The dimer surface shown here is mediated by hydrophobic contacts (yellow) as well as by the interaction of a lysine side chain (dark blue) with peptide bond carbonyl oxygens (red). In GluR0, the dimer interface occurs along a crystallographic two-fold axis. In GluR2, there are molecules of both crystallographic and noncrystallographic symmetry. To determine whether the ligand-binding cores dimerize in solution, the Gouaux laboratory performed equilibrium centrifugation analysis. The analysis revealed dimerization of the GluR0 ligand-binding core with a dissociation constant of 0.8 µM; for GluR2, the equilibrium Kd was nearly 1,000 times higher. Earlier work has identified an AMPA receptor mutation that exchanges a tyrosine for leucine side chain, which greatly diminishes the extent of desensitization, similar to the action of the allosteric modulator cyclothiazide. This mutation, as well as those that alter the binding of cyclothiazide, map to the dimer interface of the ligand-binding core as revealed in crystallographic studies.

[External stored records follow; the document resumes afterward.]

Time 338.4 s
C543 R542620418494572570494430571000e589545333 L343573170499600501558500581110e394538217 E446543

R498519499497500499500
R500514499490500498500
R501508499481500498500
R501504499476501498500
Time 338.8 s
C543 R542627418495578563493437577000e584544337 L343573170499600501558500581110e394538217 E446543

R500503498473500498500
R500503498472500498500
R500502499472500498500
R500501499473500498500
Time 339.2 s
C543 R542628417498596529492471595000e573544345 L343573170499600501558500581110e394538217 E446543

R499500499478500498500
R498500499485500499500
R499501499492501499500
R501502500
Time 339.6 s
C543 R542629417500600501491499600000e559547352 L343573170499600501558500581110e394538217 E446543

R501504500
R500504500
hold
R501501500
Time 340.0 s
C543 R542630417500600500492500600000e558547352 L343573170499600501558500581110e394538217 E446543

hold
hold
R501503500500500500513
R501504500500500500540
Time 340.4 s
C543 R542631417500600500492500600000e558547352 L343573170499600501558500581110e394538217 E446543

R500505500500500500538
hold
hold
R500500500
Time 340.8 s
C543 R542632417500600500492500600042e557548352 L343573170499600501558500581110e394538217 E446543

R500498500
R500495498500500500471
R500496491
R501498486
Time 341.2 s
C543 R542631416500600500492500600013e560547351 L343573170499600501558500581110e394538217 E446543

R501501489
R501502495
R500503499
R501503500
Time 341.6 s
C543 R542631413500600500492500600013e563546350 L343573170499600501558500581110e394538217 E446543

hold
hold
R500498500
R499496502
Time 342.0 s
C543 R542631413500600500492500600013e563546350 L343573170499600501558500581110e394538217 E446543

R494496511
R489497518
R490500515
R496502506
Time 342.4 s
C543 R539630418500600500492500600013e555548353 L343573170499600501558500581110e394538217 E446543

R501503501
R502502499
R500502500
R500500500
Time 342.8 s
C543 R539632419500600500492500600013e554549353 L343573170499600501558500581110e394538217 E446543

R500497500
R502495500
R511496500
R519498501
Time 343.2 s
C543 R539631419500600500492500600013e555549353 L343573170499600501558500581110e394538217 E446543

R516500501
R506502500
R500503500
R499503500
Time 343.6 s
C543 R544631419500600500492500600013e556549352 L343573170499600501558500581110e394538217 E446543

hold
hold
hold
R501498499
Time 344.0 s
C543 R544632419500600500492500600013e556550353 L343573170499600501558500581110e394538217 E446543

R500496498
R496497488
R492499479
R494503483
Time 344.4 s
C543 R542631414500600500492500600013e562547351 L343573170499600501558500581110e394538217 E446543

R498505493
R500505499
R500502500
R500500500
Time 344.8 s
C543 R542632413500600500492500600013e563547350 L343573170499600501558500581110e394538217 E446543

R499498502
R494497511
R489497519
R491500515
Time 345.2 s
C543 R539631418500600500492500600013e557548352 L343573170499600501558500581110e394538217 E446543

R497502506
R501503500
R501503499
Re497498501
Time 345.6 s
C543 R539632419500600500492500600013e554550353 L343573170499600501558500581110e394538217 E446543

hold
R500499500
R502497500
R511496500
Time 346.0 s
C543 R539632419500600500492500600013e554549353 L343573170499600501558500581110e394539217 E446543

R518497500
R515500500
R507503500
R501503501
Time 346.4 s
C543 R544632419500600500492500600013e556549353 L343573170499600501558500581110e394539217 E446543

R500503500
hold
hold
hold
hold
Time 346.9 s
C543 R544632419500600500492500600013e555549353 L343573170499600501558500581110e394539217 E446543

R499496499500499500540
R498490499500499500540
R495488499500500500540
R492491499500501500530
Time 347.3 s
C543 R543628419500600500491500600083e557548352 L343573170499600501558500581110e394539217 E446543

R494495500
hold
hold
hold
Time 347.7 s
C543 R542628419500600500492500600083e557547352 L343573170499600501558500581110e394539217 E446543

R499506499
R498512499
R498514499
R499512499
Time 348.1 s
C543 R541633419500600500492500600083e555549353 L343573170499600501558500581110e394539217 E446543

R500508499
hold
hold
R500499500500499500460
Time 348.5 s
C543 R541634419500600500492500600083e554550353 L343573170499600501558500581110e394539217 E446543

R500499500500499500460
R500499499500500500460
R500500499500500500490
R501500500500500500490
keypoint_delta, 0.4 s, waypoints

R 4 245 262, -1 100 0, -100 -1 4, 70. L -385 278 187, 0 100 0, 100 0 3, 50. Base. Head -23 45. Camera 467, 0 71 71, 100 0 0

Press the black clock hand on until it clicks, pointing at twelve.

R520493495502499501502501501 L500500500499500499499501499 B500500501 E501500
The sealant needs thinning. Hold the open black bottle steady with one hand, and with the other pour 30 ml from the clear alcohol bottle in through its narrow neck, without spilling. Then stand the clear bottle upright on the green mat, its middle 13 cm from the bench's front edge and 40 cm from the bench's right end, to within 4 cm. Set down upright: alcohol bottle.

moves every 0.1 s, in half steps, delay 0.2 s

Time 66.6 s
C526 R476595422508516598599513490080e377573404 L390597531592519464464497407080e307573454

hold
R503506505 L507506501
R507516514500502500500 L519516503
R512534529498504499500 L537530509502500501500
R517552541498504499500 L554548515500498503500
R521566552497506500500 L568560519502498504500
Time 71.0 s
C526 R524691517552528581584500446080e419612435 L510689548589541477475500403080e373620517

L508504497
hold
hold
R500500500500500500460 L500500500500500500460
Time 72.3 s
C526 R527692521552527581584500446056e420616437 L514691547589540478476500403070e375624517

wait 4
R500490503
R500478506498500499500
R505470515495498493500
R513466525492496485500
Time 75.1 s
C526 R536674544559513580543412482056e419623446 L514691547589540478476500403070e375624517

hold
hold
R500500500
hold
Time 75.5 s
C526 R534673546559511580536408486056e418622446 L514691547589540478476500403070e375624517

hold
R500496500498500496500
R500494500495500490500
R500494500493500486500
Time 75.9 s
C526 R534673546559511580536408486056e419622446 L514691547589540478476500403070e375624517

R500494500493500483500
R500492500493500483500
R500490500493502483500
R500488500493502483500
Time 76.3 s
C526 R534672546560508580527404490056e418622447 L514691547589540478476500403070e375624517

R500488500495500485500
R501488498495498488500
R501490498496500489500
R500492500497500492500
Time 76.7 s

In a series of ongoing experiments in collaboration with the Gouaux laboratory, we are examining changes in the kinetics and the extent of desensitization of mutants that alter the environment of the mutant tyrosine side chain. Our experiments suggest that locking the dimer in a stable conformation prevents desensitization while mutants that disrupt the dimer interface enhance desensitization.

The Role of Ligand-Binding Core Dimers in Glutamate Receptor Gating
Horning, Mayer, Gouaux
Crystal structures of the GluR0 and GluR2 ligand-binding cores revealed the formation of dimers with a nearly identical organization involving contacts exclusively between domain 1.